22. BI / DIE ANMUT
Anmut hat Gelingen.
Im Kleinen ist es fördernd, etwas
zu unternehmen.
Die Anmut bringt Gelingen. Aber sie ist nicht das
Wesentliche, die Grundlage, sondern nur die Verzierung. Daher darf
sie nur sparsam, im Kleinen angewandt werden. In dem unteren Zeichen,
Feuer, tritt eine weiche Linie zwischen zwei starke und macht sie
schön; die starken aber sind das Wesen, die schwache Linie ist die
verschönernde Form. Im oberen Zeichen, Berg, tritt die starke Linie
bestimmend an die Spitze, so daß sie auch hier als ausschlaggebend
in Betracht kommt. In der Natur sieht man am Himmel das starke Licht
der Sonne. Auf ihr beruht das Leben der Welt. Aber dieses Starke,
Wesentliche wird umgewandelt und findet anmutige Abwechslung durch
Mond und Sterne. Im Menschenleben besteht die schöne Form darin, daß
wie Berge feststehende, starke Ordnungen da sind, die durch die klare
Schönheit gefällig gemacht werden. Die Betrachtung der Formen am
Himmel verleiht die Fähigkeit, die Zeit und ihre wechselnden
Anforderungen zu verstehen. Die Betrachtung der Formen im
Menschenleben verleiht die Möglichkeit, die Welt zu gestalten.
Bemerkung: Das Zeichen zeigt die ruhende Schönheit:
innen Klarheit und außen Stille. Das ist die Ruhe der reinen
Betrachtung. Wenn das Begehren schweigt, der Wille zur Ruhe kommt,
dann tritt die Welt als Vorstellung in die Erscheinung. Und als
solche ist sie schön und dem Kampf des Daseins entnommen. Das ist
die Welt der Kunst. Aber durch bloße Betrachtung wird der Wille
nicht endgültig zur Ruhe gebracht.
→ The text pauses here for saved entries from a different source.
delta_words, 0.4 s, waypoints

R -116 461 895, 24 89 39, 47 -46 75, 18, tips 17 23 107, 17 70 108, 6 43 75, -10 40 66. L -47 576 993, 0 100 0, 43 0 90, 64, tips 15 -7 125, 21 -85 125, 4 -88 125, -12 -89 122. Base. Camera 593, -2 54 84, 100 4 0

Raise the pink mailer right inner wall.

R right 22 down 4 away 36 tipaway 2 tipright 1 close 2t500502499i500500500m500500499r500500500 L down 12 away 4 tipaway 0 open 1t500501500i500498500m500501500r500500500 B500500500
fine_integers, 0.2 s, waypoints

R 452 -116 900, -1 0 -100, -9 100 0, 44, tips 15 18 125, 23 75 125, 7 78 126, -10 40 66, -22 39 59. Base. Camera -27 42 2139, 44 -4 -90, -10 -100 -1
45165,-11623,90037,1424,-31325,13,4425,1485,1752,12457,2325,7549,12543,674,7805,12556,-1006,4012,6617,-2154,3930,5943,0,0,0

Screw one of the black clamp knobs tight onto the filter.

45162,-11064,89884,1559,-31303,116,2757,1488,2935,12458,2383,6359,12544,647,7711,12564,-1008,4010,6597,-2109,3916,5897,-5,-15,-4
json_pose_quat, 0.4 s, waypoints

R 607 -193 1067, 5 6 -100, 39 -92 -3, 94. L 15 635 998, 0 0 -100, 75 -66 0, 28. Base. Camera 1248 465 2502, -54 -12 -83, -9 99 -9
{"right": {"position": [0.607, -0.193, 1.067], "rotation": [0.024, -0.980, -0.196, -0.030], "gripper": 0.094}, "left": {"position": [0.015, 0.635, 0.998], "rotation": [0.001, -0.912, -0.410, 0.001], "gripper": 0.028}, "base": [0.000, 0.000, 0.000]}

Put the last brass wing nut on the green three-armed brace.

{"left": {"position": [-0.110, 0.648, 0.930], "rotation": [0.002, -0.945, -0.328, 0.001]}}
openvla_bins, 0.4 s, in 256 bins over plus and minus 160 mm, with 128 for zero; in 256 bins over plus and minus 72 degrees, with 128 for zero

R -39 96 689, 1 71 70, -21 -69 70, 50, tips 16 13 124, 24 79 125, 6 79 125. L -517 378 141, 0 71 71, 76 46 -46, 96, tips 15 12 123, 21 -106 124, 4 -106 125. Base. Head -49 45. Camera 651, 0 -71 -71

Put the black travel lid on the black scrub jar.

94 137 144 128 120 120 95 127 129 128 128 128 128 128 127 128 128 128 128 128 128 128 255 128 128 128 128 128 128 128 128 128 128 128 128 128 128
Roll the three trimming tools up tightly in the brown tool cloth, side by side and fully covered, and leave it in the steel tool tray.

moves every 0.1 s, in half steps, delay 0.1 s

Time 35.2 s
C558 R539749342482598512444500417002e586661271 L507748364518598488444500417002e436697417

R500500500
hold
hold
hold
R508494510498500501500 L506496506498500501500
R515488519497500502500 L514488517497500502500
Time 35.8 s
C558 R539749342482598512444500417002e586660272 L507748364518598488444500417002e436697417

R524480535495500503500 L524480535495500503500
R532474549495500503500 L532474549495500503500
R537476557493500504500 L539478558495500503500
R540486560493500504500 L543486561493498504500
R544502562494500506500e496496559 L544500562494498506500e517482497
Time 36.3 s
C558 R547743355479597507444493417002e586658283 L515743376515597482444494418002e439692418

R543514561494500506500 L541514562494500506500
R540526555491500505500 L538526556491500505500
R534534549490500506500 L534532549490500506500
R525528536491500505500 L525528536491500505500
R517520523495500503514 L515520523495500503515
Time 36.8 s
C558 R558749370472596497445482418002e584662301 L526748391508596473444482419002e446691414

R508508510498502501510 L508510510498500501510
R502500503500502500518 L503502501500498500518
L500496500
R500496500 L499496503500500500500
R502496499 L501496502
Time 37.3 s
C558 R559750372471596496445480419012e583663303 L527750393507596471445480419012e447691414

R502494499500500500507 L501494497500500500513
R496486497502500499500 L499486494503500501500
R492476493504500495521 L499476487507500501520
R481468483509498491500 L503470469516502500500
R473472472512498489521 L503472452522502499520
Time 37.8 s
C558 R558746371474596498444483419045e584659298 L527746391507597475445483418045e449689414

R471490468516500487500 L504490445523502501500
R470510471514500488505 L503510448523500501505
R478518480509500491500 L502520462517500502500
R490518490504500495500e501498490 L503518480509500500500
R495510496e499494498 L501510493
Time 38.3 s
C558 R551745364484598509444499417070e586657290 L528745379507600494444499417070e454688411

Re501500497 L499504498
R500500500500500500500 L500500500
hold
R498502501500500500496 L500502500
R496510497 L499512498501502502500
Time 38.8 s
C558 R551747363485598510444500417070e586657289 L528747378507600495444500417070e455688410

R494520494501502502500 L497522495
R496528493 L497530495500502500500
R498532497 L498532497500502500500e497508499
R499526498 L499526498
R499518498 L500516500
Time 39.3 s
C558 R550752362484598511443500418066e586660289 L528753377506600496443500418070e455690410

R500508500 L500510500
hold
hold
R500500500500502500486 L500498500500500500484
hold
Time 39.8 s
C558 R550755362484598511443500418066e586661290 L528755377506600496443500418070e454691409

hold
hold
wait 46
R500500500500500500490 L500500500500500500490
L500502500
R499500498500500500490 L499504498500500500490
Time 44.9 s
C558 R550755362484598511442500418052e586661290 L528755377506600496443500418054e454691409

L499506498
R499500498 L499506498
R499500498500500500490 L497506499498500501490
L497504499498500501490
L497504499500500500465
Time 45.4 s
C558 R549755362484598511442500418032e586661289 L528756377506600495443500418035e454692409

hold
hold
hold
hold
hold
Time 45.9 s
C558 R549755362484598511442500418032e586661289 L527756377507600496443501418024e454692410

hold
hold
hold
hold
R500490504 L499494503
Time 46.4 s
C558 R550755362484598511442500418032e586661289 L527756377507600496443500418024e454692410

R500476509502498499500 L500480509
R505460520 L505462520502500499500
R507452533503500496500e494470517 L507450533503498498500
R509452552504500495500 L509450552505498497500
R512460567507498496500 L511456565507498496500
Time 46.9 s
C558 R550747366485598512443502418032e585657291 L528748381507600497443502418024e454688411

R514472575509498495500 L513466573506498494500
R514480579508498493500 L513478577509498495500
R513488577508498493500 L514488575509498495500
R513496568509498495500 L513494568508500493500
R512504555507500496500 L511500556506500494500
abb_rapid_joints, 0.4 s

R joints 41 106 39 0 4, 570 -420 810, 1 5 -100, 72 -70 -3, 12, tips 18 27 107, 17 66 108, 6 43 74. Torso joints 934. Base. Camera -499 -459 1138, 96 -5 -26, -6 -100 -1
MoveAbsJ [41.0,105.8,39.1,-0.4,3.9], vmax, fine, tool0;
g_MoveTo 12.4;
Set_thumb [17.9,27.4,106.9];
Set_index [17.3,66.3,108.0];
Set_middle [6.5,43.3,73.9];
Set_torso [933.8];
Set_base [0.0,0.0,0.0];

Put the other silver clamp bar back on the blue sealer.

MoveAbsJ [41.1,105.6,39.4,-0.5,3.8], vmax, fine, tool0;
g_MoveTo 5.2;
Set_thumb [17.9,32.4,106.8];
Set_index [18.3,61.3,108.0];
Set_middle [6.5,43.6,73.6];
Er wird wieder erwachen, und
alles Schöne war dann nur ein vorübergehender Moment der Erhebung.
Darum ist dies noch nicht der eigentliche Weg zur Erlösung. Kungtse
fühlte sich daher auch sehr unbehaglich, als er bei Gelegenheit
einer Befragung des Orakels das Zeichen Anmut bekam.